İthalat bağımlılığının Türk tarımını bitirme noktasına getirip getirmediği tartışılırken, bu durumun en büyük mağduru olan çiftçinin sesine kulak vermek, sorunun kökenine inmek için hayati önem taşıyor.
İTHALAT KISKACINDA TÜRK TARIMI
Türkiye, birçok temel tarım ürününde geçmişte kendi kendine yeterli veya net ihracatçı konumundayken, bugün buğdaydan mercimeğe, pamuktan ayçiçeğine kadar birçok üründe ithalata bağımlı hale gelmiş durumda. Bu bağımlılığın temel nedenleri arasında şunlar öne çıkıyor:
• Yanlış Tarım Politikaları: Uzun yıllardır uygulanan tarım politikaları, çiftçiyi desteklemek yerine, dolaylı yoldan ithalatı teşvik eden bir yapıya büründü. Desteklemelerin yetersizliği, planlama eksikliği ve arz fazlası/eksikliği dengesizliği, üretimi istikrarsızlaştırdı.

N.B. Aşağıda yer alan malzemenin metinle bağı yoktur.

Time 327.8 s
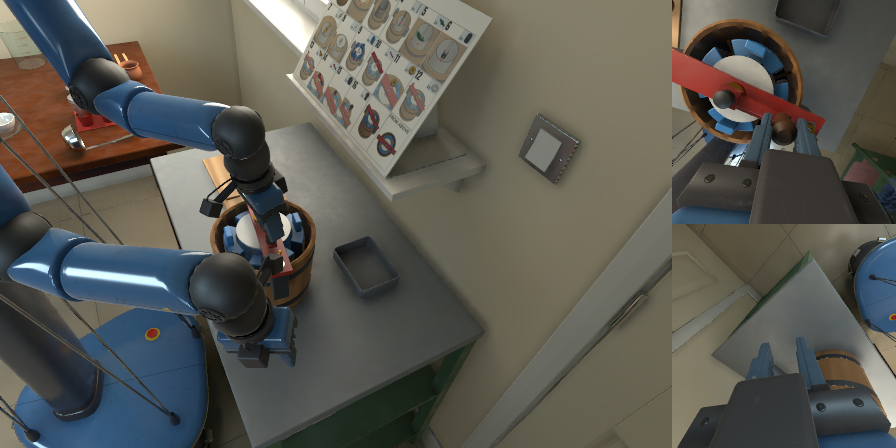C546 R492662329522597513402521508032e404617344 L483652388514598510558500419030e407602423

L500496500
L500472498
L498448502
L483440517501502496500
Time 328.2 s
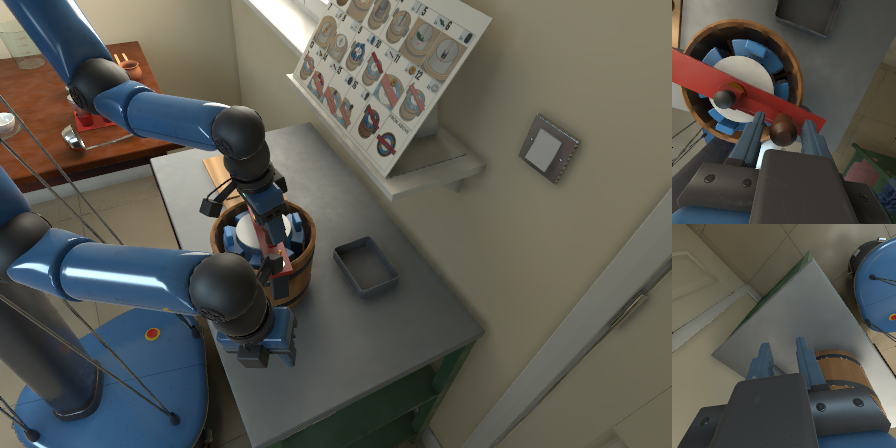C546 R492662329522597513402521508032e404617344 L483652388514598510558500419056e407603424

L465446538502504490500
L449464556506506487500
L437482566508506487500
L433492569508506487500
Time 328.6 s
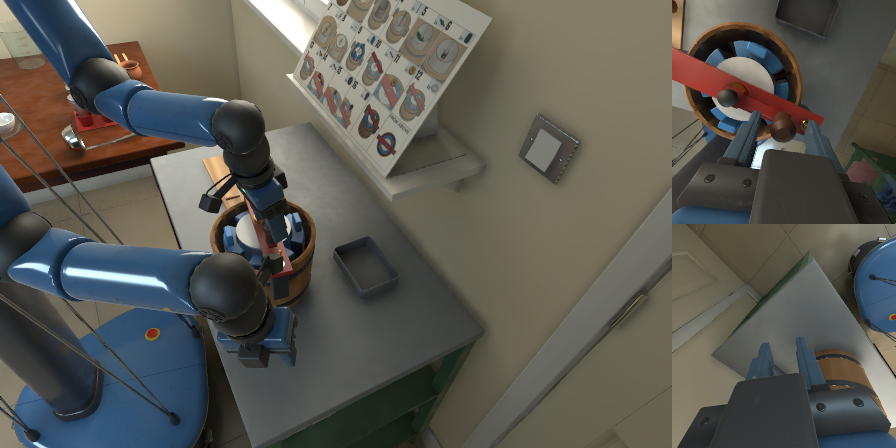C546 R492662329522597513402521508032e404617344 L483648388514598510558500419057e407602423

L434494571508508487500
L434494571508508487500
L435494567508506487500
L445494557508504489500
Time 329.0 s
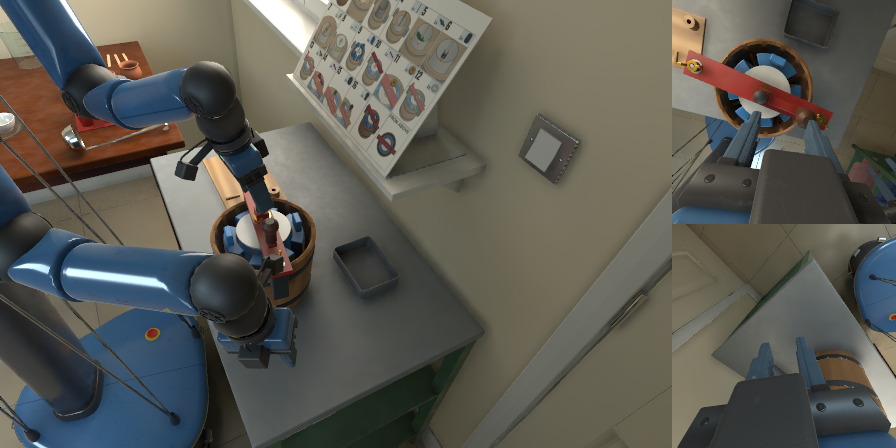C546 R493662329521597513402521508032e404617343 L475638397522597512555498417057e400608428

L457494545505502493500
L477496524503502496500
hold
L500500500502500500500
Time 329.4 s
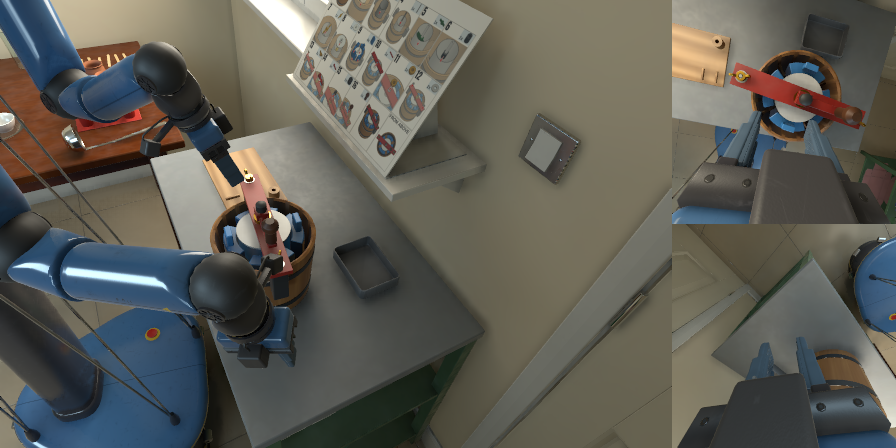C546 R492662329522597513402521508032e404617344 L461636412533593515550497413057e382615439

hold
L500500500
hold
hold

• Artan Üretim Maliyetleri: Mazot, gübre, tohum, ilaç, elektrik ve işçilik gibi tarımsal girdilerde yaşanan fahiş fiyat artışları, çiftçinin üretim maliyetini katlayarak artırdı. Küresel enerji krizi ve döviz kurlarındaki yükseliş, bu maliyetleri daha da yukarı çekti. Üretim yapmak, çiftçi için her geçen gün daha az kârlı, hatta zarar eden bir iş haline geldi.
• İklim Değişikliği ve Kuraklık: Küresel iklim değişikliğinin etkileri, Türkiye'de de kendini gösteriyor. Beklenmedik kuraklıklar, sel felaketleri ve ani hava olayları, tarımsal üretimi olumsuz etkiliyor, verimliliği düşürüyor ve çiftçinin riskini artırıyor.

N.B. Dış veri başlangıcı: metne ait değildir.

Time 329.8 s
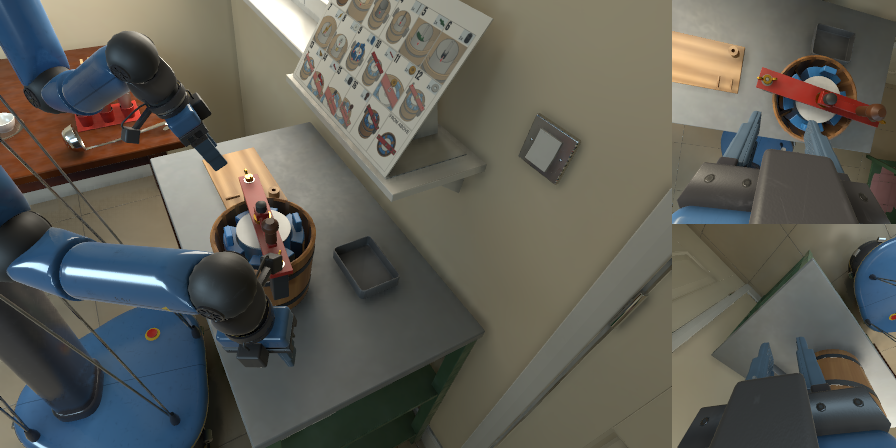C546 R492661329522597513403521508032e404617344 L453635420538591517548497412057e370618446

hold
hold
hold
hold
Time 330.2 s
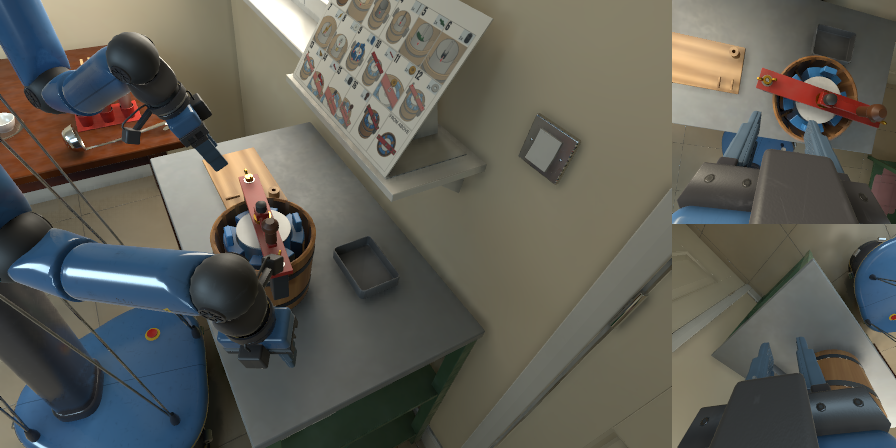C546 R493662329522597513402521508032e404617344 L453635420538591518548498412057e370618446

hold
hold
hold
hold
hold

• Tarım Arazilerinin Azalması ve Parçalanması: Kentleşme, sanayileşme ve miras yoluyla tarım arazilerinin parçalanması, verimli tarım alanlarının azalmasına yol açıyor. Küçük ölçekli tarım işletmeleri, modern tarım yöntemlerini uygulamakta zorlanıyor.

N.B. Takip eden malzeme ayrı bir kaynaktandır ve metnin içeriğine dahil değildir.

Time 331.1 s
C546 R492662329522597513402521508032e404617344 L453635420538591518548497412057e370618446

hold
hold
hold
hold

• Küresel Fiyat Dalgalanmaları: Dünya piyasalarındaki emtia fiyatlarındaki dalgalanmalar, ithalat kararlarını doğrudan etkiliyor. İç piyasada fiyatlar yükseldiğinde, "piyasayı dengelemek" adına yapılan ani ve plansız ithalatlar, yerli üreticiyi mağdur ediyor.
ÇİFTÇİ NELER SÖYLÜYOR? FERYATLAR YÜKSELİYOR...
Sahadaki çiftçiler, ithalat bağımlılığının sadece bir ekonomik tercih değil, aynı zamanda tarımın geleceğini ve kendi geçim kaynaklarını tehdit eden bir "varoluş" sorunu olduğunu dile getiriyor. Çiftçinin dilinden dökülenler, tablonun vahametini gözler önüne seriyor:
• "Toprakta Kazandığımızı Markette Bırakıyoruz": Çiftçiler, ürettikleri ürünün gerçek değerini alamamaktan şikayetçi. Bir yandan yüksek maliyetlerle boğuşurken, diğer yandan aracıların ve market zincirlerinin yüksek kar marjları nedeniyle ürünlerinin değerinin altında satıldığını belirtiyorlar. "Bizim cebimize giren üç kuruş, market rafında on katına çıkıyor. Bu işin neresinde adalet?" diyerek isyan ediyorlar.
• "İthalat Bizi Bitiriyor": Özellikle hasat dönemlerinde yapılan plansız ve yüksek miktardaki ithalatlar, yerli ürün fiyatlarını düşürerek çiftçinin emeğini heba ediyor. "Biz tarlada ürünümüzü hasat ederken, dışarıdan getirilen ürünler piyasayı alt üst ediyor. Bu durumda kim neden üretsin ki?" sözleriyle ithalatın kendilerini nasıl çaresiz bıraktığını anlatıyorlar.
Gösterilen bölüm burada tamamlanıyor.